Robust jobs market
Jobless at 48-year low, but wages also fall
Unemployment fell to 3.7% in the first three months of the year – its lowest since 1974 – from 4.1% in the previous quarter as demand for workers remains buoyant.
For the first time ever, there were fewer unemployed people than job vacancies, although the fall in the rate was also down to a rise in the number of people dropping out of the jobs market, the figures showed. The labour force is now 1.03m smaller than it would have been had 2010-2019 trends continued.
Wage rates also fell over the first quarter, according to the data from the Office for National Statistics. Earnings, when adjusted for inflation, dropped by 1.2%.

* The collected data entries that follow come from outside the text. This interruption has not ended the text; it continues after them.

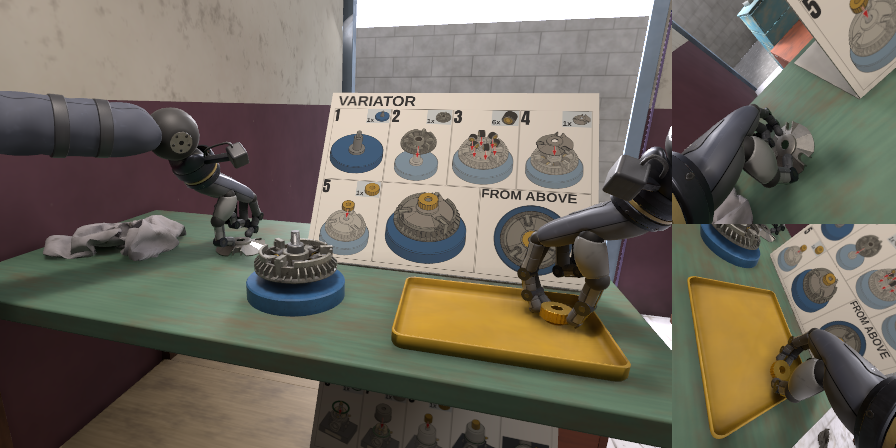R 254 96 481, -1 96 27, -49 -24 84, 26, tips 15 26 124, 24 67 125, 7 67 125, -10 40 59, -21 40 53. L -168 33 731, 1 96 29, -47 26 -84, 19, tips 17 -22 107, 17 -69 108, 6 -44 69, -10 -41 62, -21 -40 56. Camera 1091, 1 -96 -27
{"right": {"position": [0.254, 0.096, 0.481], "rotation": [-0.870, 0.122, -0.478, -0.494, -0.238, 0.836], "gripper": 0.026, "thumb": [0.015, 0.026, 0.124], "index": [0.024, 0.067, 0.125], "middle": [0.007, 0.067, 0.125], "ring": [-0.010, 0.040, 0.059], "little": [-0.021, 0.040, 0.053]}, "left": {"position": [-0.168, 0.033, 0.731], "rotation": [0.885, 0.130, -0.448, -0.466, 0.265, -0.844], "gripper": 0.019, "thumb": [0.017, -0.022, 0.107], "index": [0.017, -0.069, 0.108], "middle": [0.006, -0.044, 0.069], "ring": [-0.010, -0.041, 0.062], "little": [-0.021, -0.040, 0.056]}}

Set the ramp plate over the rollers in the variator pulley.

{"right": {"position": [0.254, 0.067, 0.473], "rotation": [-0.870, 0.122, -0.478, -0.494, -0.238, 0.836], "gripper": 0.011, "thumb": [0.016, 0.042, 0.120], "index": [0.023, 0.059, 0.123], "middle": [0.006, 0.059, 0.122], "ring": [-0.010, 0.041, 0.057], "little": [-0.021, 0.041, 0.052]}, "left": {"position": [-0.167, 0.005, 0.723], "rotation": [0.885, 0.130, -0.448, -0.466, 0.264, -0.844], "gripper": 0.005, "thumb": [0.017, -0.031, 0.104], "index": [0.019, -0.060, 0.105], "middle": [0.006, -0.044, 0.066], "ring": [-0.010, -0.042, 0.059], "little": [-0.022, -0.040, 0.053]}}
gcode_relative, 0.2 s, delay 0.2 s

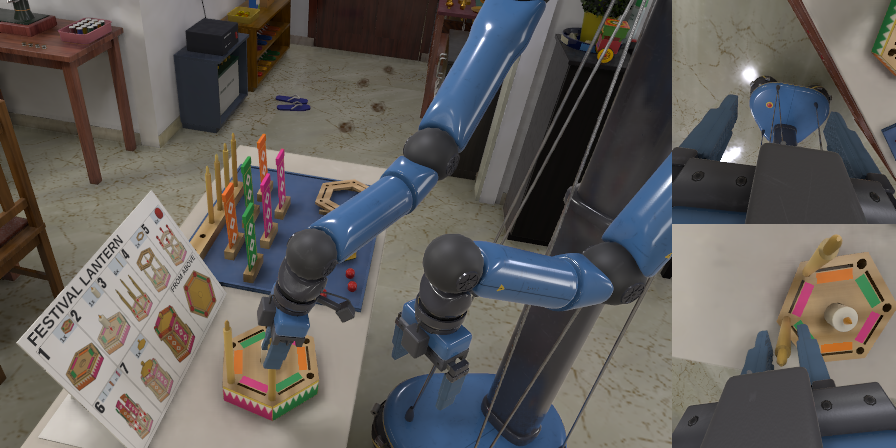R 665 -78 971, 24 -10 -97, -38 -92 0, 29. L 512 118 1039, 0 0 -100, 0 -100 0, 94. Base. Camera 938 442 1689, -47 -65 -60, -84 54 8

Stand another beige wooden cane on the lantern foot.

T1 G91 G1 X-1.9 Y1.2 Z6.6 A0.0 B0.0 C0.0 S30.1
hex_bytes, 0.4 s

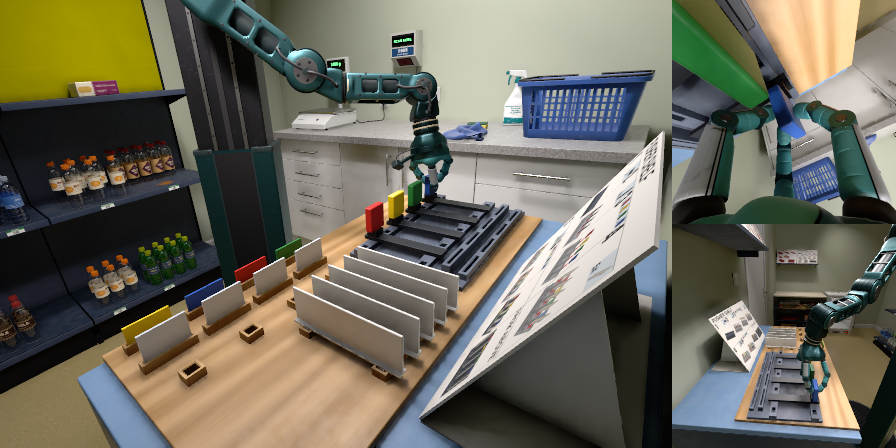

The unemployment rate in Scotland hit a record low of 3.2%, down 0.9% on the previous quarter. The number of people unemployed in Scotland hit 88,000, a record low since the current labour force survey series began in 1992.
Scotland had an estimated employment rate of 75.6%, an increase of 1.4% over the quarter. Scotland’s employment rate was slightly below the UK rate of 75.7%.
Chancellor Rishi Sunak said: “The unprecedented support we provided through our Plan for Jobs has led to the jobs market remaining robust despite global challenges, with the unemployment rate near record-lows and the number of payrolled employees at a record high.
“I understand that these are anxious times for people, but it’s reassuring that fewer people are out of work than was previously feared, and we are helping them to keep more of their hard-earned money through tax cuts, changes to Universal Credit and support with household bills worth £22 billion this financial year.”
Suren Thiru, head of economics at the British Chambers of Commerce, said: “The headline figures more reflect several distorting factors, including rising economic inactivity, rather than the reality on the ground.
“Record jobs vacancies highlight the perilous hiring crunch facing businesses. With rising economic inactivity confirming that the UK workforce is shrinking, labour shortages are likely to persistently drag on UK growth by stifling firms’ ability to operate at full capacity.”
Commenting on the Scottish data, Stuart McIntyre of the University of Strathclyde’s Fraser of Allander Institute, said: “In a number of ways, the Scottish labour market is back to its pre-pandemic levels of activity. Rates of employment, economic inactivity and unemployment are in line with – or slightly better than – where they were at the same point in 2019.
“The big challenge remains weak pay growth, and in turn the cost of living crisis facing families across the country. After we take account of rising inflation, average pay across the UK fell 1.2% over the past year. It is only when we include bonus payments that inflation adjusted pay grew over the past 12 months.
“Bonus payments are becoming an increasingly common feature of the job market at the moment as businesses across the economy compete for workers by offering joining bonuses, but what matters for living standards over the longer term is growth in regular pay.”